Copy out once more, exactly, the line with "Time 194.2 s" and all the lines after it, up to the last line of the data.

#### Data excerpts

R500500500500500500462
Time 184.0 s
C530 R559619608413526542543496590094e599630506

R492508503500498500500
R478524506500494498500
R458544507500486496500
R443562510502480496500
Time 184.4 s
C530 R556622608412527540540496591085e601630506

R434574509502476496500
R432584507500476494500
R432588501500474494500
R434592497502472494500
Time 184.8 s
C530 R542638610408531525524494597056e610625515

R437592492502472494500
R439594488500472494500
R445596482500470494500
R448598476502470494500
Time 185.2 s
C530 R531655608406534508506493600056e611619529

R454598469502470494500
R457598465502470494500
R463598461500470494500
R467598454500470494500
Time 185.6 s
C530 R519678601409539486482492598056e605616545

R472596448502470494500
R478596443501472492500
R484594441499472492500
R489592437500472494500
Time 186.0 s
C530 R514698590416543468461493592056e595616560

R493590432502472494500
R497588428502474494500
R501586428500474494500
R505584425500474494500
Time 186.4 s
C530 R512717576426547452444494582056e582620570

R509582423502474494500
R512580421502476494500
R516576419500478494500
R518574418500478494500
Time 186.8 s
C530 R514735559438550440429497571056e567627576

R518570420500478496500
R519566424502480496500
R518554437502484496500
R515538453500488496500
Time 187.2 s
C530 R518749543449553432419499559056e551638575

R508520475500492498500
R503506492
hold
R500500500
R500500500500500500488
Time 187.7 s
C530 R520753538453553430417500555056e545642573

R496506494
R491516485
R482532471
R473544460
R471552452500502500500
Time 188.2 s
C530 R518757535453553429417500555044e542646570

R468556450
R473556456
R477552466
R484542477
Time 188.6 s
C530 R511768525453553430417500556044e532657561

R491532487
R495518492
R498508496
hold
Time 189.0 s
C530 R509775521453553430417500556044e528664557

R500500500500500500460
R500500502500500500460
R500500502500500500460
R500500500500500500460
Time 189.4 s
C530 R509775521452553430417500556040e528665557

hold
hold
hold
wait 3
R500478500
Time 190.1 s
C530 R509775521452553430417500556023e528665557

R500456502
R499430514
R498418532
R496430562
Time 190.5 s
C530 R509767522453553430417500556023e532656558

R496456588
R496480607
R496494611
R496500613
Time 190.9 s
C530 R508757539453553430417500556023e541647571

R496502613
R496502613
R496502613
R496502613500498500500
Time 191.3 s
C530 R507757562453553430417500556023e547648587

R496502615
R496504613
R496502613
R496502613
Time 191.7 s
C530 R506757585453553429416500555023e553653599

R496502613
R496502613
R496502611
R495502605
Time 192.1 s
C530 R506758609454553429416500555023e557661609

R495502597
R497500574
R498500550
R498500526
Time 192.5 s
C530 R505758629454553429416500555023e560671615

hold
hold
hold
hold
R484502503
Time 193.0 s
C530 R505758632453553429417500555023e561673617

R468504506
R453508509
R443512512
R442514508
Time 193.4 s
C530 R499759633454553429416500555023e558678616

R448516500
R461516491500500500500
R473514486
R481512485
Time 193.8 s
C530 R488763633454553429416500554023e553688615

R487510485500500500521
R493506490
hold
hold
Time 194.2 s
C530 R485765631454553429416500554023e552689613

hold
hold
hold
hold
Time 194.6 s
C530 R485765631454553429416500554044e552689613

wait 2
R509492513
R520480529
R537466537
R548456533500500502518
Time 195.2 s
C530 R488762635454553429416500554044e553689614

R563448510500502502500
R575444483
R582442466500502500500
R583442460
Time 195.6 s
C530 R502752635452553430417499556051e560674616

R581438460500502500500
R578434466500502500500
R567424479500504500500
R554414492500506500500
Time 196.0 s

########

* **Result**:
Time 194.2 s
C530 R485765631454553429416500554023e552689613

hold
hold
hold
hold
Time 194.6 s
C530 R485765631454553429416500554044e552689613

wait 2
R509492513
R520480529
R537466537
R548456533500500502518
Time 195.2 s
C530 R488762635454553429416500554044e553689614

R563448510500502502500
R575444483
R582442466500502500500
R583442460
Time 195.6 s
C530 R502752635452553430417499556051e560674616

R581438460500502500500
R578434466500502500500
R567424479500504500500
R554414492500506500500
Time 196.0 s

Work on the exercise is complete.